I read this book and sat back and thought about all the times I've been told to shut up and sit down because I was embarrassing him, the number of times I've been told, "Oh, you have enough on your plate, you don't need to deal with this, just accept this current shitty situation *pat* *pat* *pat*," the non-zero times I had to walk away from a situation because someone else was being and ass and my calling him on it was "being difficult."

Red Clocks

Book Notes

There are five main female characters in this book, and I identify with four of them. Why did I pick up this book again?

Okay, for reals, this was not an easy book for me to read. The plot has five intertwined plots, a single woman who wants a child, an overachieving teen, a wife/mother in a relationship that isn't working, an arctic explorer/scientist, and a hippie / herbalist / off-the-grid non-conformist. Four of them live in costal Oregon, the explorer is the subject of the single woman's biography.

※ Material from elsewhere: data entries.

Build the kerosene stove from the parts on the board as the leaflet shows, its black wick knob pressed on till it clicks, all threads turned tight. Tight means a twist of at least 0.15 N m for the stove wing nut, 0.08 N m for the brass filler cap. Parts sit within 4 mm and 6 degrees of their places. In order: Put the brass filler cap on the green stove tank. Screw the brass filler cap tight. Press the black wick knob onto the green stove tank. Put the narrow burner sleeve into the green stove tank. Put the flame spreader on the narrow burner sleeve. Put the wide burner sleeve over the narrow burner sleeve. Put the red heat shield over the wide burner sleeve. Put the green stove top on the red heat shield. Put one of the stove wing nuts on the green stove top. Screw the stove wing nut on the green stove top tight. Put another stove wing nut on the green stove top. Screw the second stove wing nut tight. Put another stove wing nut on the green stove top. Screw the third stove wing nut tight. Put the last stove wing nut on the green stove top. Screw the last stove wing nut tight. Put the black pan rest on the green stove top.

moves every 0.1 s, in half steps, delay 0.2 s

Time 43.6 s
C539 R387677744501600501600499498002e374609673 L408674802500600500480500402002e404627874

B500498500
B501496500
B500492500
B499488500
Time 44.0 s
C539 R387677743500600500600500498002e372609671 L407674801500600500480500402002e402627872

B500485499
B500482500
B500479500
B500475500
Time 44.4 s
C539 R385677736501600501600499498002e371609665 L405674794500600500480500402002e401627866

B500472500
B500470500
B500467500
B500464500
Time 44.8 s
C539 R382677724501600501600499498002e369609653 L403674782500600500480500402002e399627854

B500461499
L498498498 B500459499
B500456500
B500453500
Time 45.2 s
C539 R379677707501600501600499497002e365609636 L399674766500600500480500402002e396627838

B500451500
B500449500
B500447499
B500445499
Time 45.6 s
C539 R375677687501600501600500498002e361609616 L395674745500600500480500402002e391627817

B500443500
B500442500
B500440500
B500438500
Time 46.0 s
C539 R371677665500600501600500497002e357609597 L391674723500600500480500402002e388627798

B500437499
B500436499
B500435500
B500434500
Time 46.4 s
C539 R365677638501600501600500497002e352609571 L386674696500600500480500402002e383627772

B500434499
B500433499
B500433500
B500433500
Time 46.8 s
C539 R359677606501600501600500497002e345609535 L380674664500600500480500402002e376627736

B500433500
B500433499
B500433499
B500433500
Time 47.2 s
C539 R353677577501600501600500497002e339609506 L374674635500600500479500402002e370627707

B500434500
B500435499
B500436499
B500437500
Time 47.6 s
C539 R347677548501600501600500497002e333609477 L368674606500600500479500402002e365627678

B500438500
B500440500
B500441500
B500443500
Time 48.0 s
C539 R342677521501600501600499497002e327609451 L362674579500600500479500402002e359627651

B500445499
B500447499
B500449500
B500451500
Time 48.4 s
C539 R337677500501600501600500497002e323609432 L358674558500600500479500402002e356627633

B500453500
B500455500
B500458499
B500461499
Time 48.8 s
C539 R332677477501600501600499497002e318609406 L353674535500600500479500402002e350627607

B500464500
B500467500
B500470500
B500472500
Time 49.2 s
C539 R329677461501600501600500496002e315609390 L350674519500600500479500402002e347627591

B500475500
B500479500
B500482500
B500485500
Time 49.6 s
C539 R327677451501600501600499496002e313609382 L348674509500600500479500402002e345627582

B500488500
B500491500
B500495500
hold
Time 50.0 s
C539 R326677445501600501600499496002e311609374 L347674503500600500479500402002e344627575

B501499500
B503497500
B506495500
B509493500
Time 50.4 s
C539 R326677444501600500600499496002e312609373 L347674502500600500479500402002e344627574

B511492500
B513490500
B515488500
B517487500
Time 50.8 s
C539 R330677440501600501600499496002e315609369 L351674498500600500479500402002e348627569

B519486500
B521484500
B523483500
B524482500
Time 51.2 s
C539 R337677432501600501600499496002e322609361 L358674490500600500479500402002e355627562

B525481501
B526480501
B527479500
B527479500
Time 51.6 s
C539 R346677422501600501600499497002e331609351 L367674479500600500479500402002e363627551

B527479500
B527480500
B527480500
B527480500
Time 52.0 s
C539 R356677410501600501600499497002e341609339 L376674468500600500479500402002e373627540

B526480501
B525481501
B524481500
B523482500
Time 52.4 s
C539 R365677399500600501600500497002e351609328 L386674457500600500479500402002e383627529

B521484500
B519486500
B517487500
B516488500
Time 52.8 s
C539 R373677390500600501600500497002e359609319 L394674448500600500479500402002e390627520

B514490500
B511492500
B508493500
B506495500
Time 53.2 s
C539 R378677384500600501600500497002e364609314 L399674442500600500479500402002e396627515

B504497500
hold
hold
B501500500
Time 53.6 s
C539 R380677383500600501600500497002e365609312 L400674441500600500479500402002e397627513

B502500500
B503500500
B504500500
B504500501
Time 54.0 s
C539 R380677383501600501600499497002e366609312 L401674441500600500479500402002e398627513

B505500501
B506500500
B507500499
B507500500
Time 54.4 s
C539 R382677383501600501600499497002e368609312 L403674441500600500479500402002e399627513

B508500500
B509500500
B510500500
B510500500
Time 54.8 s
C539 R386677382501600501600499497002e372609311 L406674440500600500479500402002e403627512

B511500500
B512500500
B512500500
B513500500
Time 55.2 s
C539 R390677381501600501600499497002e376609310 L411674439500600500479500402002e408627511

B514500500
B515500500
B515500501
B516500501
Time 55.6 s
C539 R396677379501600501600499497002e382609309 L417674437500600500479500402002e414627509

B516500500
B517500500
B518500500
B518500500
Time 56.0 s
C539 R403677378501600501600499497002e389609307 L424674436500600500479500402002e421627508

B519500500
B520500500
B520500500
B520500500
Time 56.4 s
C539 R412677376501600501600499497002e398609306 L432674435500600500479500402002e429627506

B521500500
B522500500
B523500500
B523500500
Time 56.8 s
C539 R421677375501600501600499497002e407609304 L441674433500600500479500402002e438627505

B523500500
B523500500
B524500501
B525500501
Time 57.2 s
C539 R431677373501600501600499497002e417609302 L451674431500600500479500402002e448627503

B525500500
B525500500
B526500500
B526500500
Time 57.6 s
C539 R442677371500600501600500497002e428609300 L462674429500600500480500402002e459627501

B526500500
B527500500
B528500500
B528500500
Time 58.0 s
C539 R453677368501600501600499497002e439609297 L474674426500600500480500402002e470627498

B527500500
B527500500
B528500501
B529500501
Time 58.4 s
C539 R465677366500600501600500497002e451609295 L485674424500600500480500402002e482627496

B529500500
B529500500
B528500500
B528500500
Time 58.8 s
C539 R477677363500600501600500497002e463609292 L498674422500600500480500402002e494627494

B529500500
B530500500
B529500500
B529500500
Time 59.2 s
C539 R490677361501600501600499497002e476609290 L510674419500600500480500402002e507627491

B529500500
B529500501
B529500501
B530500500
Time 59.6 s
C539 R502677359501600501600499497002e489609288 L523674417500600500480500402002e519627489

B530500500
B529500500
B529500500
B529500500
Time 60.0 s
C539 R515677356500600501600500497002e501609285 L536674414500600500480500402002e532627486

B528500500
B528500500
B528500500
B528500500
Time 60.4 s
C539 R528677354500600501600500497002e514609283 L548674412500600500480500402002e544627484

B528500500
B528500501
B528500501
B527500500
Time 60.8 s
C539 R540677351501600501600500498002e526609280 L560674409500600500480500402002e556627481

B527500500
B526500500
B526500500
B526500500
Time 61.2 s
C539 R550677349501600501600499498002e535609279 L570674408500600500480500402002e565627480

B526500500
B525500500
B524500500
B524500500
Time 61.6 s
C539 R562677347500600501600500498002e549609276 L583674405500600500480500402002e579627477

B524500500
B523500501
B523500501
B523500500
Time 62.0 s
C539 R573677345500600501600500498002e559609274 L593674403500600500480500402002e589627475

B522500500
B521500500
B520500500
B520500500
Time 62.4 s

I do not know how this book ended up on my reading list. I suspect because it is a reasonable Handmaid's Tale-like near-future dystopian where Roe vs. Wade is repealed, and an eight-celled blastocyst is considered a full person in the eyes of the law, making even miscarriages suspect under the law, and women are aware that this near-future dystopian is much, much closer than we want to believe.

As far as I'm concerned, abortion can be illegal when we get the equivalent for men, something where they have no control over their own bodies, are shamed by society, forced to live with the consequences of a strongly personal and highly private decision made public decided by someone else, have to risk their lives, and have their bodies destroyed for the rest of their lives. Which is to say, no, abortion should never be illegal because it isn't your decision, it is the carrying woman's and only the woman's decision. The cells are not a person until they can sustain themselves outside of the womb. This book hits nearly every trigger I can imagine when it comes to women being lesser than men.

Anyway.

This book.

The single woman teacher who wants a kid. Fuck.

The overachiving high school student with all the same arguments I make. Fuck.

The wife / mother in a relationship that isn't working. Fuck.